On n’est pas orphelin d’avoir perdu son père et sa mère mais d’avoir perdu espoir

Mise en ligne: 16 mars 2010

Comment vois-je le Congo dans cinquante ans ?, propos de Pie Tshibanda recueillis par Antonio de la Fuente

Pie Tshibanda, vous êtes écrivain et comédien, bien connu en Belgique notamment grâce à vos pièces Un fou noir au pays des Blancs et Je ne suis pas sorcier. Dans quel état d’esprit vous apprêtez-vous à célébrer le cinquantième anniversaire de l’indépendance du Congo ?

A l’indépendance du Congo, j’avais huit ans. Quand je déroule le film de ma vie, je vois des images plus prégnantes que d’autres. A l’école c’était encore la chicote au primaire, la formation janséniste au secondaire. A l’université, l’Etat, soucieux de former une élite, nous octroyait une bourse d’études qui nous donnait un certain pouvoir d’achat.

Sur le plan social et politique, il y a eu des tumultes autour des années soixante, une paix relative jusque fin des années septante et des difficultés sociopolitiques et économiques jusqu’à la chute de Mobutu.

En 1992, j’ai publié un livre que terminait par cette phrase prophétique : « Une nuit noir couvrit la ville de son ombre, le cauchemar se poursuivit. Qu’attendre de la lueur blafarde qui, à l’aube, pointait à l’horizon ? De ce nuage de sang suspendu dans l’atmosphère ? ». Nous sommes en 2010, il tombe encore une pluie de sang sur l’Est du Congo, il coule encore des larmes de sang sur les visages des filles et des femmes violées et mutilées.

Si nous traçons des courbes à partir des données statistiques traduisant le pouvoir d’achat, l’espérance de vie des Congolais, la qualité de l’enseignement, la qualité de nos moyens de communication, le confort, la confiance, nous nous rendrons compte que le cinquantième anniversaire de l’indépendance du Congo devrait être l’occasion pour nous de méditer sur le chemin parcouru, sur notre hymne nationale qui dit que « nous bâtirons un pays plus beau qu’avant, dans la paix... ».

Mais je sais que mon Congo n’a jamais été le même que celui des autres, de ceux qui ont toujours été favorisés soit pour leur proximité avec les tenants du pouvoir, soit parce qu’ils ont sacrifié l’idéal à l’argent de la corruption. Je peux comprendre ceux qui préparent la grande fête, moi je serai dans la méditation, de cœur avec ceux qui souffrent.

Vous nous dites ne pas être sorcier, mais comment imaginez-vous l’état du Congo dans cinquante ans ?

Dans cinquante ans, Kinshasa aura compris que le développement ne peut se faire que si les provinces ont la possibilité de se prendre en charge, de se gérer.

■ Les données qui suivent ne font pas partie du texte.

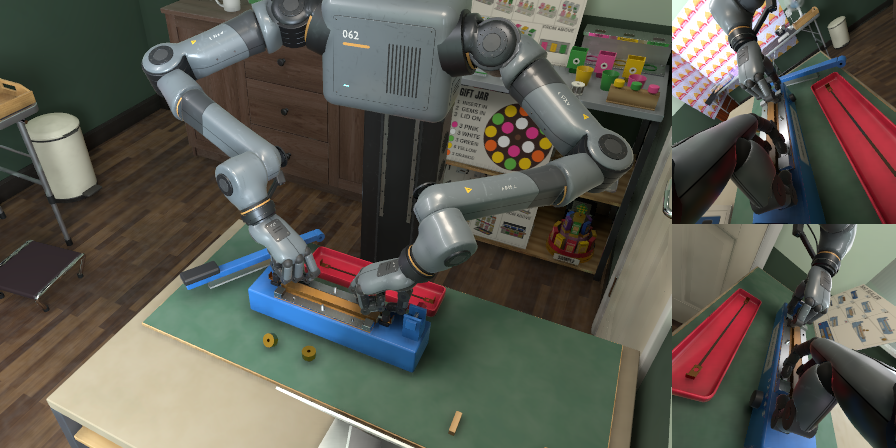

Occident aura compris que le pouvoir d’achat des Congolais a des effets bénéfiques sur l’économie mondiale. Dans cinquante ans, les initiatives de ceux qui, aujourd’hui, construisent un dispensaire dans un village, une coopérative agricole dans un autre..., eh bien, ces initiatives se verront démultipliées, comme des étincelles qui finissent par devenir un grand feu. Je garde espoir en me souvenant d’un proverbe qui dit : « On n’est pas orphelin d’avoir perdu son père et sa mère mais d’avoir perdu l’espoir ».

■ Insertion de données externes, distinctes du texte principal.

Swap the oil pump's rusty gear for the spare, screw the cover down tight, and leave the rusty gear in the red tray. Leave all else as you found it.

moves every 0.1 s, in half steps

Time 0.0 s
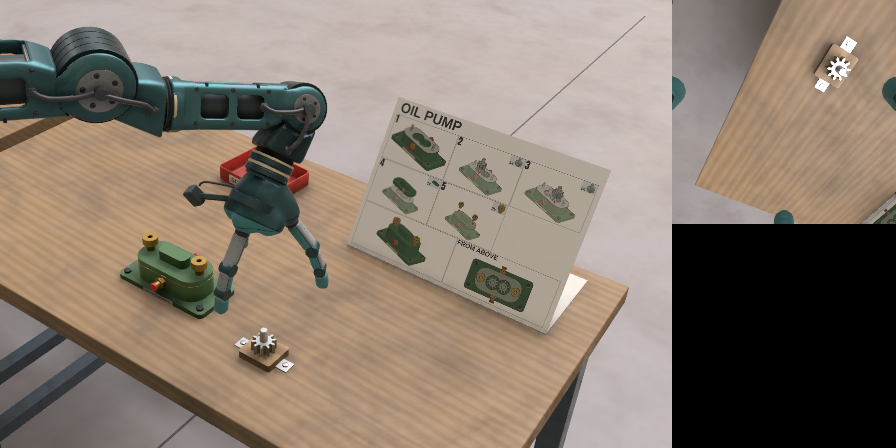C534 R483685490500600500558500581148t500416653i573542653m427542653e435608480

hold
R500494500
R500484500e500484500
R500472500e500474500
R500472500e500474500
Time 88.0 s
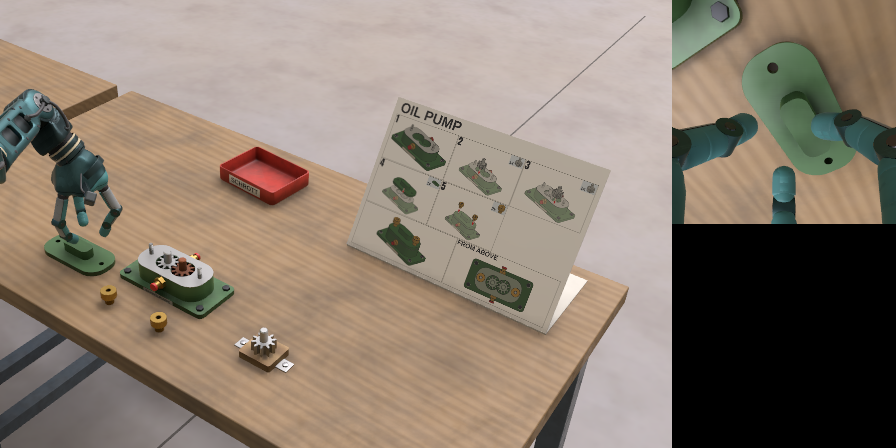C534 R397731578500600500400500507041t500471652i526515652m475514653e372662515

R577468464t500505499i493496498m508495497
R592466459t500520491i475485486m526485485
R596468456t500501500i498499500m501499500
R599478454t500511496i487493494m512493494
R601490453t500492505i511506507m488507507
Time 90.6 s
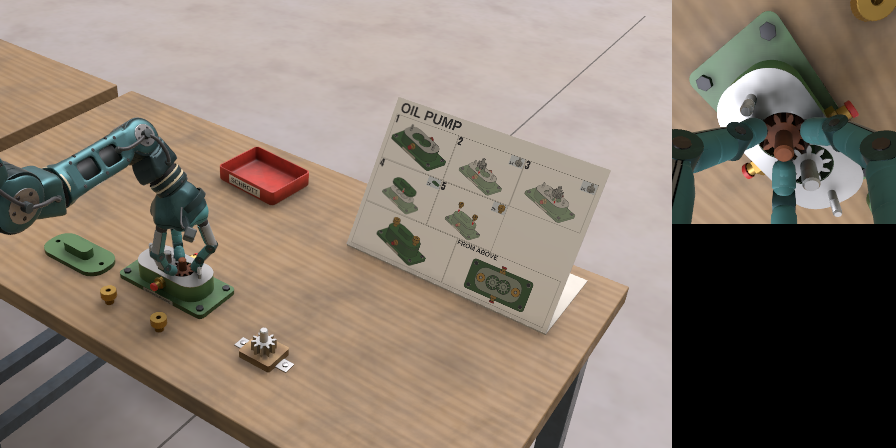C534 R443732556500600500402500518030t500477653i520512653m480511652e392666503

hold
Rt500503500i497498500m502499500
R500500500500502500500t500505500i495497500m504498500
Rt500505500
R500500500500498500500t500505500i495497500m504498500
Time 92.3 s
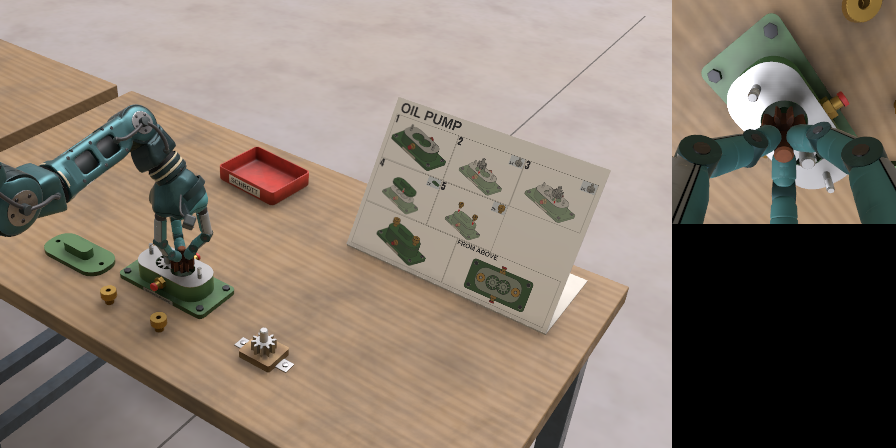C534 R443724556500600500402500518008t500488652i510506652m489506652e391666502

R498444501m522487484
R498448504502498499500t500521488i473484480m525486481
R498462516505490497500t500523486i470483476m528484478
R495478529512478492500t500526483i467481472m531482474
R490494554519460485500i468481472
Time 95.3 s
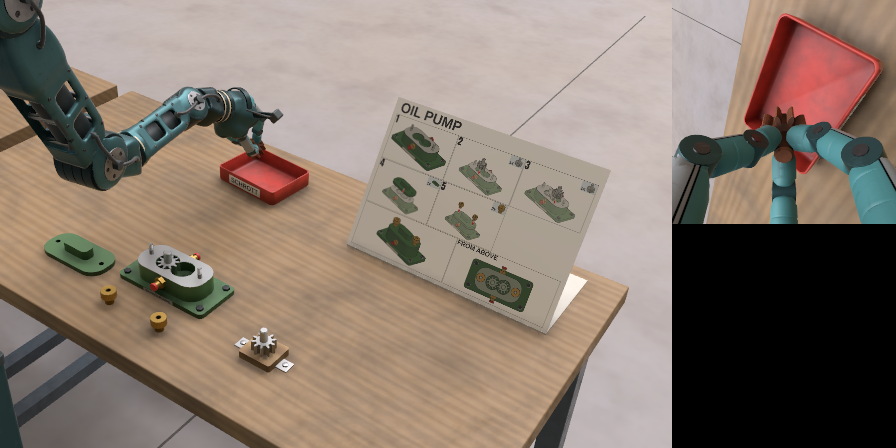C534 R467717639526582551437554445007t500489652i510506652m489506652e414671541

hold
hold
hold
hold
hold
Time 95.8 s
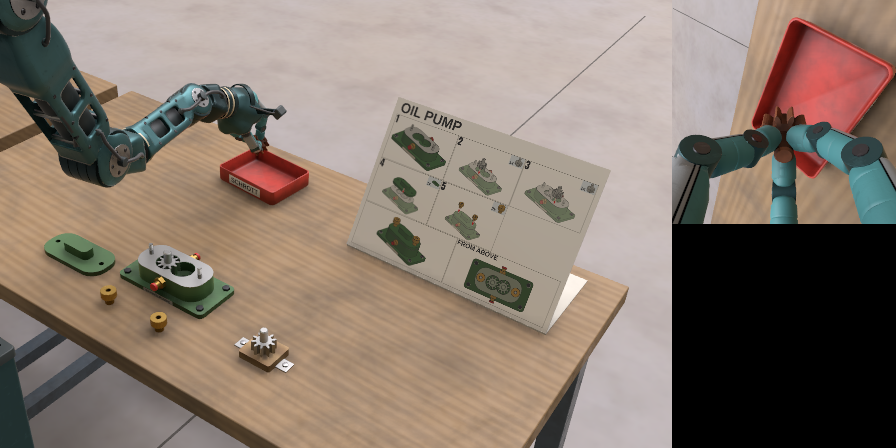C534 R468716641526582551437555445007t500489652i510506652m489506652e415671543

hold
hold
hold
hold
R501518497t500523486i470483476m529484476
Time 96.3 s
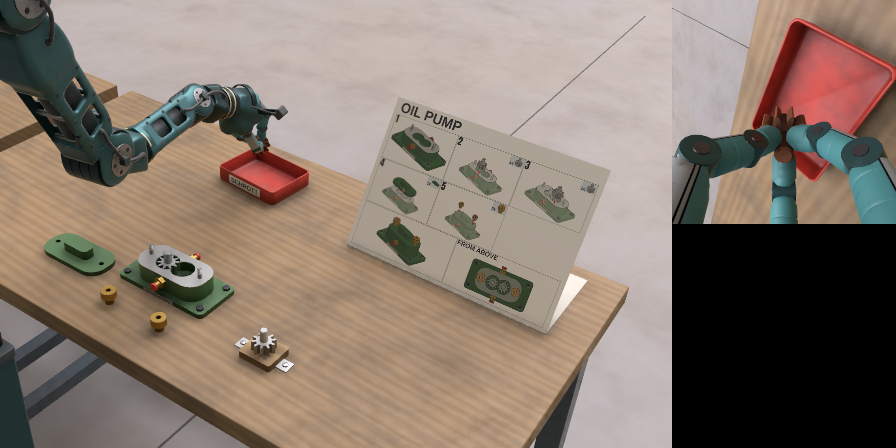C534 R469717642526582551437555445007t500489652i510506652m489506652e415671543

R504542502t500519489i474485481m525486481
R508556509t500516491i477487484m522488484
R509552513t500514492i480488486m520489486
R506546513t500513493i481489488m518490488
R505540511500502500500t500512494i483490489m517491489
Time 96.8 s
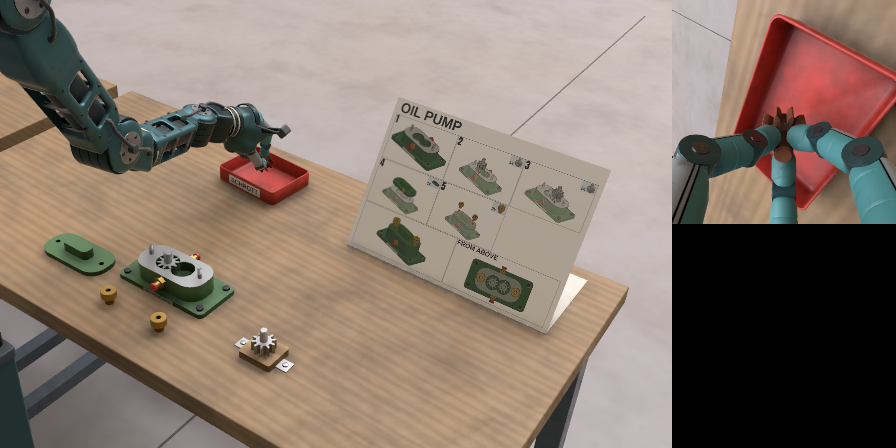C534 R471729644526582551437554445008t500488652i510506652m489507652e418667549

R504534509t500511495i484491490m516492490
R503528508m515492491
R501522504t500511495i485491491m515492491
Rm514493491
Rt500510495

La visite du roi Albert II au Congo est prévue pour le 30 juin 2010 ? Qu’en pensez-vous ?

Mobutu disait que le roi Baudouin était son ami ; mais à la mort de ce dernier, notre dictateur fut sur la liste de ceux qui ne pouvaient pas venir aux funérailles ! Cette décision était trop radicale, il vaut mieux parler et espérer qu’un jour la parole agisse.

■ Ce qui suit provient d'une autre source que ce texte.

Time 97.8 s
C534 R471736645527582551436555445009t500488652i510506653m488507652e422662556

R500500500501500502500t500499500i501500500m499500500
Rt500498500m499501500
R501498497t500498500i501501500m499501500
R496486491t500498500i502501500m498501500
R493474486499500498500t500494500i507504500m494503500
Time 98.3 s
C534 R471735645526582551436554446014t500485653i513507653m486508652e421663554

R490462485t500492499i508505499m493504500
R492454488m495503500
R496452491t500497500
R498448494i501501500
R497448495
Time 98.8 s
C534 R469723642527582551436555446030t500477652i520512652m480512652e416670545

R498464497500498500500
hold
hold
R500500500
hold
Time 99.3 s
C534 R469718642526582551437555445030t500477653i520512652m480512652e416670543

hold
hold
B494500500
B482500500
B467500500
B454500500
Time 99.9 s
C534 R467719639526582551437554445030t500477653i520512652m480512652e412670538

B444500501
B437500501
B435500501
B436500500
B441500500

Le roi ira au Congo, c’est une bonne chose, il faut maintenant espérer qu’il ne sera pas instrumentalisé. Il faut espérer que ceux qui conseillent le roi lui diront que pendant qu’il marchera sur le tapis rouge, beaucoup de Congolais marcheront dans des flaques d’eau, pendant qu’il sera à la table de l’ambassade belge ou des autorités congolaises, beaucoup de Congolais ne mangeront pas ce jour-là ! Le voyage du roi pourrait profiter à tous s’il y va avec l’idée d’être aussi la voix des sans voix, s’il voit au-delà de ce qui lui sera donné à voir.